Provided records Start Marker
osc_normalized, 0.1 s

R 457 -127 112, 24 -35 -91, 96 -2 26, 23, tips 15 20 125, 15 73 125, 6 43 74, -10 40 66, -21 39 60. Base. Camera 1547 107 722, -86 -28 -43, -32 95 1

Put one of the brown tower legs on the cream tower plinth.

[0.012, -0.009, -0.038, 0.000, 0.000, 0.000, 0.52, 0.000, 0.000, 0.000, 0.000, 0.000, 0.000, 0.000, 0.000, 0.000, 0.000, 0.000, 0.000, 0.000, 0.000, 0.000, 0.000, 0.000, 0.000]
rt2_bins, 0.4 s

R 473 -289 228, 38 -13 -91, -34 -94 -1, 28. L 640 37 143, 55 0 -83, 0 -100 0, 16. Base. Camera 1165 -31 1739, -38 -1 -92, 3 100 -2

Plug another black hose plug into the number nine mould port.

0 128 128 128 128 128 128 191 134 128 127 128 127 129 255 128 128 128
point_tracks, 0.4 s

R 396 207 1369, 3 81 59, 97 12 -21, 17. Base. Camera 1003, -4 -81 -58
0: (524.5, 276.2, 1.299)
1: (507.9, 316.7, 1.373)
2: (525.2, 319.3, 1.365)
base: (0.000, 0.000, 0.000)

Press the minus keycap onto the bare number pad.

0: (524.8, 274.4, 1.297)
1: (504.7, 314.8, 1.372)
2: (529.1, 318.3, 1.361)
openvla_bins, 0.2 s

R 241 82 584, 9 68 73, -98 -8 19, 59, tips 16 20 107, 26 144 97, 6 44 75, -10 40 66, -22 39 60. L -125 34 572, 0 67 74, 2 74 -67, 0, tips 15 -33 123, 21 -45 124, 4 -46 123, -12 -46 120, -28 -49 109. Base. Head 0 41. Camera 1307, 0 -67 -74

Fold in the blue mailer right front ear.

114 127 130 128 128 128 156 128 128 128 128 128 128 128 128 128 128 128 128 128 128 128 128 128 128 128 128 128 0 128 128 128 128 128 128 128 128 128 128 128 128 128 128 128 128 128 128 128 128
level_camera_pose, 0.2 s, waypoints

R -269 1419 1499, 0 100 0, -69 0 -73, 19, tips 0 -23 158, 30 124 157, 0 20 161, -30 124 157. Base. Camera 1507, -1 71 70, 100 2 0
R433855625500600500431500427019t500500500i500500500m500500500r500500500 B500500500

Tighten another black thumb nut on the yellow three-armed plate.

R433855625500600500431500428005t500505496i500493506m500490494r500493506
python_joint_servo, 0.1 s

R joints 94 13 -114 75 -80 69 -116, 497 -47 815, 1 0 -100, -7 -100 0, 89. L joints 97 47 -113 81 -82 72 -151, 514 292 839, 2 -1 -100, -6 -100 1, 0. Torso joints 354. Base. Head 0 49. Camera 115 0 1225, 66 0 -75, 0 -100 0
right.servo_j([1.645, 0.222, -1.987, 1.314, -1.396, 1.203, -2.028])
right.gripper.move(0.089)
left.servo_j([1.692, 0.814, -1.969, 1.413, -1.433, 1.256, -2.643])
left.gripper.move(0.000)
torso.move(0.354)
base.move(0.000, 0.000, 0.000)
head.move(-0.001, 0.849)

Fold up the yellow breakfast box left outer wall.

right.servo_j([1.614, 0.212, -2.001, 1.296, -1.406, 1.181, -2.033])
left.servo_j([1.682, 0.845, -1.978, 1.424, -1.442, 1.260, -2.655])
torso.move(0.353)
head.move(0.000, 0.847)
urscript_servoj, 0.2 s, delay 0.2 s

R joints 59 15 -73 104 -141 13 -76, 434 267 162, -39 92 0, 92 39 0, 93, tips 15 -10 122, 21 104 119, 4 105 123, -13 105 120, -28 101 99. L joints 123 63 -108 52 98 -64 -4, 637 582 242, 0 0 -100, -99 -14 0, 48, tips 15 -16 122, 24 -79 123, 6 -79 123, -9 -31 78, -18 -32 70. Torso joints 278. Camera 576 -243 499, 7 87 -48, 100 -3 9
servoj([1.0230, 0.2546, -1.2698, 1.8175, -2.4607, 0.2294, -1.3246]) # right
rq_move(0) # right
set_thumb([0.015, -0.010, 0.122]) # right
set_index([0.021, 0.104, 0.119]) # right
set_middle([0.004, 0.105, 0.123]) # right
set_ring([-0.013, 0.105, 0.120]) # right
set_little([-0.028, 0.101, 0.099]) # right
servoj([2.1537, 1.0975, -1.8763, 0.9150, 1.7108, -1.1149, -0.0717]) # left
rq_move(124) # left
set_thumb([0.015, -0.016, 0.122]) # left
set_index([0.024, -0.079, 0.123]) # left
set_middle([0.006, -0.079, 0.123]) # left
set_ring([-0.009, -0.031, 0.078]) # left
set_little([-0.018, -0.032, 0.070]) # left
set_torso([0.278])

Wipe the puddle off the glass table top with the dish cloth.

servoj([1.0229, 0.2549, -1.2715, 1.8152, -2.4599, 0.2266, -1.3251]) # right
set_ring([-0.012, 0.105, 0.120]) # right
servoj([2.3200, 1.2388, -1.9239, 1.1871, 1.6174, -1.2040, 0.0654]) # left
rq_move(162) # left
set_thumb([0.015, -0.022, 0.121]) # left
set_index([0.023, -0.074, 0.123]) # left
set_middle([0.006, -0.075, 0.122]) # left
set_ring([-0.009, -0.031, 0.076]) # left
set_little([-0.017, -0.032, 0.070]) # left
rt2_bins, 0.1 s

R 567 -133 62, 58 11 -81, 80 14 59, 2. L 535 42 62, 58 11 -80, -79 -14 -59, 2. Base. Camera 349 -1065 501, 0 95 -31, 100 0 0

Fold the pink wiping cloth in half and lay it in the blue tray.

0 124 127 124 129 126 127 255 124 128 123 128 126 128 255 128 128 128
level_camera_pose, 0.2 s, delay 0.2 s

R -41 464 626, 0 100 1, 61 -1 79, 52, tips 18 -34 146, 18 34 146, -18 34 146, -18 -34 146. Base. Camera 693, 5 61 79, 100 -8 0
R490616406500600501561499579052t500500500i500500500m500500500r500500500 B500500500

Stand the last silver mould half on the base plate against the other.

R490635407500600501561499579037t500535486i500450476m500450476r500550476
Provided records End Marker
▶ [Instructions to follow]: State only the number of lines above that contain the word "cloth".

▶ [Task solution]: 2